人権擁護法案に問題点続々 言論活動を著しく制約 
2008.1.24
http://sankei.jp.msn.com/politics/situation/080124/stt0801240033000-n1.htm

 人権擁護法案は、人権侵害を救済する機関「人権委員会」の新設することを柱とした法案だが、人権侵害の定義があいまいな上、委員会の権限が強大であるため、憲法21条(言論・表現の自由)に違反するとの見方が強い。

 法案は、人権侵害を「不当な差別、虐待その他の人権を侵害する行為」と規定するが、「人権侵害とは人権を侵害することである」と言っているのに等しく、「人権委員会が恣意的に解釈・運用する危険性が高い」(自民党中堅)との懸念が強い。

 人権委員会は法務省の外局だが、省庁と同格の「3条機関」(国家行政組織法3条2項)として設置され、全国各地に事務所を置く巨大組織となる。その権限は強大だ。

 特に「特別救済手続き」では、令状なしの出頭要請や関係先への立ち入り検査、捜索・押収が可能となり、もし正当な理由なく拒否すれば、30万円以下の過料を科すことができる。

また、委員会は人権侵害と認定した場合、勧告・公表、提訴などの権限を持つ。もし委員会に「人権侵害」と認定され、勧告を受けた人物は、地位を失いかねない社会的制裁を受けることになる。だが、その救済措置は示されず、新たな人権侵害を生みかねない。

 さらに、委員会は人権侵害の相談、調査、情報収集を行う人権擁護委員約2万人を委嘱できるが、選考基準は極めてあいまいで国籍条項もない。

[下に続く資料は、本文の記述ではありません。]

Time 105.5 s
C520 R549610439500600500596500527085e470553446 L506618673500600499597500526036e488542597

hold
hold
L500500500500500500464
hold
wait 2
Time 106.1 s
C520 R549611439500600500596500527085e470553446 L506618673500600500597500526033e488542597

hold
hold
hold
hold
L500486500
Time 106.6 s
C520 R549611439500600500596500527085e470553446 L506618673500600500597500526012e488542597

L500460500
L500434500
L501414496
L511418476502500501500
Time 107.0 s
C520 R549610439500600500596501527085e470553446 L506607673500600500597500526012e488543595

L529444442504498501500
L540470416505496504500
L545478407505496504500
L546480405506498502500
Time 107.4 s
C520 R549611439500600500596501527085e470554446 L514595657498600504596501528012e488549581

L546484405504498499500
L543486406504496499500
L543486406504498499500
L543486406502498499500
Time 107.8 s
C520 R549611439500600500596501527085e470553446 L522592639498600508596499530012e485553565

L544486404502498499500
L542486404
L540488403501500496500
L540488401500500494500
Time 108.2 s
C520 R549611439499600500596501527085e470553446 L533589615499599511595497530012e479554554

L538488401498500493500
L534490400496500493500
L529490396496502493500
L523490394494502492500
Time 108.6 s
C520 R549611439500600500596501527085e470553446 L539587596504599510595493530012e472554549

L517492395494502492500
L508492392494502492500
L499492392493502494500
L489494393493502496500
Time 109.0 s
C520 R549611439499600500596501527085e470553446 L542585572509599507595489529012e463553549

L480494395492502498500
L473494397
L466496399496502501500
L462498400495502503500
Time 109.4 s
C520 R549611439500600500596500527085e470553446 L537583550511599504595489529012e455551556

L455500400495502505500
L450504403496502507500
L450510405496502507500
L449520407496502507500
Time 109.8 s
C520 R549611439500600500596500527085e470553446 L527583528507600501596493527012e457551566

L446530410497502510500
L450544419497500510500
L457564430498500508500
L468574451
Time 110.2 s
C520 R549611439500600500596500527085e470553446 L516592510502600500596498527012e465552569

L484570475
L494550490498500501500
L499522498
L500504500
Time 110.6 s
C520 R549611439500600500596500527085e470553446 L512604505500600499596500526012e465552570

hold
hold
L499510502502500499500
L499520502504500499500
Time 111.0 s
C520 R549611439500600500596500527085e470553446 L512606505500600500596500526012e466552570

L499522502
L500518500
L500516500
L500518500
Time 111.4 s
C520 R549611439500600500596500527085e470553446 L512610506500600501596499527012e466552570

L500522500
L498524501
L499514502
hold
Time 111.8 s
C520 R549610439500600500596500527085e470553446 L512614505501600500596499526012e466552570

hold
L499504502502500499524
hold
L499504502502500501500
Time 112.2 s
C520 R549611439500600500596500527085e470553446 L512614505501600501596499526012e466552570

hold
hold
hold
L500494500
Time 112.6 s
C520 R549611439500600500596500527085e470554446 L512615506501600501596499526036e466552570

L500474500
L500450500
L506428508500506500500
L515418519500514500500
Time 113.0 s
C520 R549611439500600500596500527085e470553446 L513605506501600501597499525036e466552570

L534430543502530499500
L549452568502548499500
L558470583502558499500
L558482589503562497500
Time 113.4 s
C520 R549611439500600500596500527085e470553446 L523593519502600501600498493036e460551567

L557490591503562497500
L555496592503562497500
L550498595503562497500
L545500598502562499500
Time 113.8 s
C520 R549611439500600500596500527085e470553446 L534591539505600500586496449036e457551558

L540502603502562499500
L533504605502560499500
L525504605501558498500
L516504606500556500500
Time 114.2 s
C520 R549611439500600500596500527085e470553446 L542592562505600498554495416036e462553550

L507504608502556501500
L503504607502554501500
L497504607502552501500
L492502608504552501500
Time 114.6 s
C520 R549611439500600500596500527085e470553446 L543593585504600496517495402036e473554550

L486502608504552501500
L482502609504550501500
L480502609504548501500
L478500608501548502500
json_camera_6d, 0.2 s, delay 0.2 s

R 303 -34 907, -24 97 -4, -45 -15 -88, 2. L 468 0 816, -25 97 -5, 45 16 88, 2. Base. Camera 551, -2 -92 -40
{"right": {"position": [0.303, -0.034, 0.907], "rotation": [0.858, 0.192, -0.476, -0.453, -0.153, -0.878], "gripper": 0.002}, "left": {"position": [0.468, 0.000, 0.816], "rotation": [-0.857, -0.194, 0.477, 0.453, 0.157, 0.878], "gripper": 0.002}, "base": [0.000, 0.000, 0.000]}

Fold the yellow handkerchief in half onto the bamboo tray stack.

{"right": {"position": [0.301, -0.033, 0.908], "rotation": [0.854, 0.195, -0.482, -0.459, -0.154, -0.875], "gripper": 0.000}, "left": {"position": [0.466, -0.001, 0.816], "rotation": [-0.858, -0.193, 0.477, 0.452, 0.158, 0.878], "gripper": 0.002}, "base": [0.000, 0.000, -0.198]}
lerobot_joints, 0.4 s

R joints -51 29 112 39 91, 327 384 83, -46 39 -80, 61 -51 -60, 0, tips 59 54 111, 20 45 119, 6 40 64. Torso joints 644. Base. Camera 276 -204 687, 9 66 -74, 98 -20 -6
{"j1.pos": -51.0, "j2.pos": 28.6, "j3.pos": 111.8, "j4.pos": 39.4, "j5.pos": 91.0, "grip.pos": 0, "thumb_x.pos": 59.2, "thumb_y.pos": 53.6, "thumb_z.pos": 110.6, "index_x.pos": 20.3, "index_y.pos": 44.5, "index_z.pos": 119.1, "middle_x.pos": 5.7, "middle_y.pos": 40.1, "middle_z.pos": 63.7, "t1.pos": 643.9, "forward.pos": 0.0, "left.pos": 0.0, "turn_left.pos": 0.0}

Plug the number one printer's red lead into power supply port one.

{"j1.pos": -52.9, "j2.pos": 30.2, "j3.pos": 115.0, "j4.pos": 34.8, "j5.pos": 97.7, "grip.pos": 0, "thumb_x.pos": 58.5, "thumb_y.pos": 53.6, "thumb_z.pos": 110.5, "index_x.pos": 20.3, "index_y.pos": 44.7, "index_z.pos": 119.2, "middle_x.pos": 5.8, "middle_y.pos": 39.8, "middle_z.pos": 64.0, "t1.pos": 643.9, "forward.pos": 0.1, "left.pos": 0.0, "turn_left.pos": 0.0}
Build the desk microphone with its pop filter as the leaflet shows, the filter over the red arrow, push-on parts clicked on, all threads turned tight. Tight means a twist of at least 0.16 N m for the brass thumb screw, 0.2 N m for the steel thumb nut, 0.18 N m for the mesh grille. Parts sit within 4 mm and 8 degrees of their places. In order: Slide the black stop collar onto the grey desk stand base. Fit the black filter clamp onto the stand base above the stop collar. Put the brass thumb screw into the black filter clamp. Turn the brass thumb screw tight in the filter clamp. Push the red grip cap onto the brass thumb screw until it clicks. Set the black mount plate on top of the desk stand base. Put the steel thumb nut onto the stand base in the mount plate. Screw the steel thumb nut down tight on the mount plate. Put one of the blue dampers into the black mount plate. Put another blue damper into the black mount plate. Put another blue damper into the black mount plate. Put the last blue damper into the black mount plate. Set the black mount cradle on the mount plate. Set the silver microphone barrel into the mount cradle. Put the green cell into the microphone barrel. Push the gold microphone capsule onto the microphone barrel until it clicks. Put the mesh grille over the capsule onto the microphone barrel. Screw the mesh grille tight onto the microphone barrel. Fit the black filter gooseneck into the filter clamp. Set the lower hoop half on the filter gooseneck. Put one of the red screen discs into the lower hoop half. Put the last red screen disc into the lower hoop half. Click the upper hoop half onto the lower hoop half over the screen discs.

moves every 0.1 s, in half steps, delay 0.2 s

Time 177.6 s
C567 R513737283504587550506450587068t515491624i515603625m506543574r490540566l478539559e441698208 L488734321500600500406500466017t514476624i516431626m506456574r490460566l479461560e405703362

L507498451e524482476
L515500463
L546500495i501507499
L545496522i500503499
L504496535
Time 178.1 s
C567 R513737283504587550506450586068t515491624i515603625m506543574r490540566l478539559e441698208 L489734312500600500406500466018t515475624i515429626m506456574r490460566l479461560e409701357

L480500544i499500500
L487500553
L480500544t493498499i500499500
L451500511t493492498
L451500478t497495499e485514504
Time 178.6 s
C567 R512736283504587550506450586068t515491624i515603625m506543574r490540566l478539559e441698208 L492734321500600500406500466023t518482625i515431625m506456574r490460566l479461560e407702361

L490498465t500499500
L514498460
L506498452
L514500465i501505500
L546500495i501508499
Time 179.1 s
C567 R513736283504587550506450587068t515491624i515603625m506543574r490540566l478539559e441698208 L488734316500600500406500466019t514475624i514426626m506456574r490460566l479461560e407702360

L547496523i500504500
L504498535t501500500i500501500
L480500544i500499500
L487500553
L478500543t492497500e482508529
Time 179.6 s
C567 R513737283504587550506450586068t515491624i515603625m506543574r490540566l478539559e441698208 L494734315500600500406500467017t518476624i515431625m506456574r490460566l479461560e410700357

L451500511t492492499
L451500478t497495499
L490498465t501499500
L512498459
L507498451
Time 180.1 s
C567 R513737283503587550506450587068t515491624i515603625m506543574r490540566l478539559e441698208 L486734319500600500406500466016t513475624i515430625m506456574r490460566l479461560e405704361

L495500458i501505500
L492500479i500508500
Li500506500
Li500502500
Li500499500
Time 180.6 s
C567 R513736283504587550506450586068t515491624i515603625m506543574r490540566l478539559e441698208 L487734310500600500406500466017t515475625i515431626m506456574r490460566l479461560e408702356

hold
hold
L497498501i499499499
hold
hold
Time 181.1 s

 このほか法案には「メディア規制」条項もあり、待ち伏せや電話、ファクス送信などの取材活動も規制対象となる。

 このため、反対派からは「言論活動が著しく制限される」「平成の治安維持法だ」(いずれも自民中堅)などと強い異論が噴出。共産党も「法案は国民が求めている迅速な人権救済には役立たず、国民の言論、表現の自由を脅かす根本的な問題、欠陥をもっている」(平成17年3月、しんぶん赤旗)と反対している。